10. The control device as claimed in claim 9, wherein at least one shunt valve is arranged in the first connecting line, between the parking valve and the supply connection, and the shunt valve is additionally connected to the second supply connection of the control device.

11. The control device as claimed in claim 9, wherein in a first ventilation switched state of the shunt valve, the parking valve is connected to the supply connection by way of the shunt valve, and in a second ventilation switched state of the shunt valve, the parking valve is connected to the second supply connection by way of the shunt valve.

12. The control device as claimed in claim 9, wherein in the second ventilation switched state of the shunt valve, the control valve is connected to the second supply connection by way of the shunt valve and is thereby switched into the venting switched state.

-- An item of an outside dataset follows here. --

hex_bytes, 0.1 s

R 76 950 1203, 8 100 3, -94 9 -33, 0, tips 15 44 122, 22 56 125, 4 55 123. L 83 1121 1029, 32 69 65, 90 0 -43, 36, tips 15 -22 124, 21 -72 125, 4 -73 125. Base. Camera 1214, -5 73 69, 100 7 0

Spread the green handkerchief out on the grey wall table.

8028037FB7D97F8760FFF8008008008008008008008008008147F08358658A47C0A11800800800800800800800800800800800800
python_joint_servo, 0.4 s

13. The control device as claimed in claim 1, wherein the control device is a pneumatic control device.

14. The control device as claimed in claim 13, wherein at least one third connecting line is branched off from the second connecting line and is connected to at least one valve connection of the control valve.

15. The control device as claimed in claim 1, wherein the control valve is a pneumatically controllable 3/2-way valve and has at least one ventilation switched state and at least one venting switched state.

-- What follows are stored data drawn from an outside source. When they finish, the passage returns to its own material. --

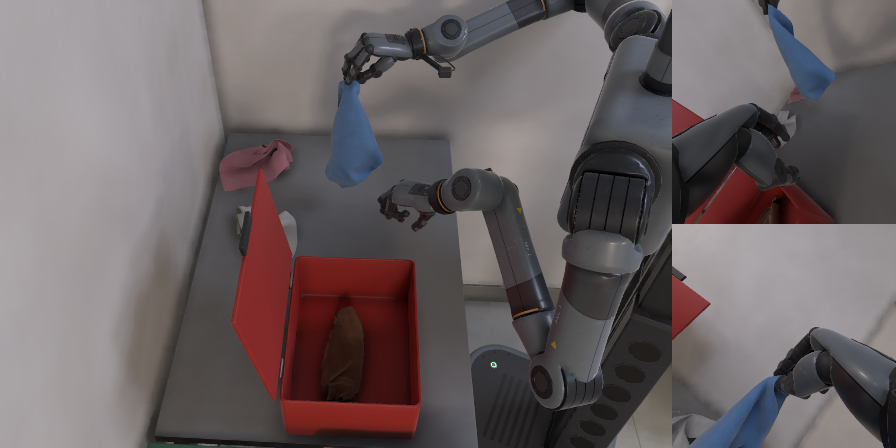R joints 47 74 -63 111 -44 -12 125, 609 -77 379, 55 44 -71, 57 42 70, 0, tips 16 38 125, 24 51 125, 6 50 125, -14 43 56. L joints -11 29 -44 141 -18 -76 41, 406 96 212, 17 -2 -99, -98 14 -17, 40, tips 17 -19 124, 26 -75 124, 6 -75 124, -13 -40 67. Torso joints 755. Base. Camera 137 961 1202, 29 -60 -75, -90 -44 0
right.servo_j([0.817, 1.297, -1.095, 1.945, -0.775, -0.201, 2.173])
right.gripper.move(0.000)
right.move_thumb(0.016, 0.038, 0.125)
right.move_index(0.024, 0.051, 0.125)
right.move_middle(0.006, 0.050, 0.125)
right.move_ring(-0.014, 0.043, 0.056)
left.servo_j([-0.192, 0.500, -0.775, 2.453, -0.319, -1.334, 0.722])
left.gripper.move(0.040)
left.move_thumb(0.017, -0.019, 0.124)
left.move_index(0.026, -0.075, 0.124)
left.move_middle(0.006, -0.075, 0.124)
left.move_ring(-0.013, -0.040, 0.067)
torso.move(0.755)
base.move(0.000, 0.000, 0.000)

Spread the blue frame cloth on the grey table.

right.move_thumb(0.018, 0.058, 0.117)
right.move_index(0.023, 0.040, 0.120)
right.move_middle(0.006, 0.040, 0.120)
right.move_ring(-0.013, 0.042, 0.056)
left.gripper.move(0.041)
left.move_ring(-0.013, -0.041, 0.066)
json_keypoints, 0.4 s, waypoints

16. The control device as claimed in claim 15, wherein in the ventilation switched state of the control valve, at least one control inlet of the parking valve is ventilated, and in a venting switched state of the control valve, the control inlet of the parking valve is vented.

17. The control device as claimed in claim 15, wherein the control valve is in its ventilation switched state if the supply connection of the control device is not connected to a pneumatic pressure source or if an unexpected reduction in operating pressure occurs at the supply connection so that the parking valve is transferrable into its venting switched state by the control valve.

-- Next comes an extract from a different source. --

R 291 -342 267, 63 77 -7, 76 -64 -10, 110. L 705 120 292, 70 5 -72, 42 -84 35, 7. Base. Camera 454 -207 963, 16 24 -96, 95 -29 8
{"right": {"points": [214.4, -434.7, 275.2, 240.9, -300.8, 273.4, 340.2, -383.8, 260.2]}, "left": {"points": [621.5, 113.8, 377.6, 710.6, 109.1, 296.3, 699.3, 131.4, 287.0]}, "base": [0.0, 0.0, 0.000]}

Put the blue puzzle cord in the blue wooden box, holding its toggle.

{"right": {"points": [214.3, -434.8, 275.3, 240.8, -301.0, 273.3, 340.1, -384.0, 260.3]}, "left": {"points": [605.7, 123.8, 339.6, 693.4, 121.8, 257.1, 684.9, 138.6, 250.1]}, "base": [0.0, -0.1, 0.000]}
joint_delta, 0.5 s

18. The control device as claimed in claim 15, wherein the control valve is in its venting switched state if the supply connection of the control device is connected to the pneumatic pressure source so that the parking valve is transferrable manually into its ventilation switched state or venting switched state.

19. The control device as claimed in claim 1, wherein the parking valve is a directly manually actuable 3/2-way valve and has at least one ventilation switched state and at least one venting switched state.

20. The control device as claimed in claim 19, wherein in the venting switched state of the parking valve, the control connection of the control device is vented, and in the ventilation switched state of the parking valve, the control connection of the control device is ventilated.

Description

BRIEF DESCRIPTION OF THE DRAWINGS

(1) FIG. 1a shows a schematic illustration of a first exemplary embodiment of a pneumatic circuit arrangement of an exemplary control device according to the invention.

(2) FIG. 1b shows a schematic partial sectional illustration of the control valve of the control device according to FIG. 1a.

(3) FIG. 2a shows a schematic illustration of a second exemplary embodiment of the pneumatic circuit arrangement of the control device according to FIG. 1a.

(4) FIG. 2b shows a schematic partial sectional illustration of the control valve of the control device according to FIG. 2a.

(5) FIG. 3a shows a schematic illustration of a third exemplary embodiment of the pneumatic circuit arrangement of the control device according to FIG. 1a.

(6) FIG. 3b shows a schematic partial sectional illustration of the control valve of the control device according to FIG. 3a.

DETAILED DESCRIPTION OF THE DRAWINGS

(7) FIG. 1a shows a schematic illustration of a first exemplary embodiment of a pneumatic circuit arrangement of a control device 10.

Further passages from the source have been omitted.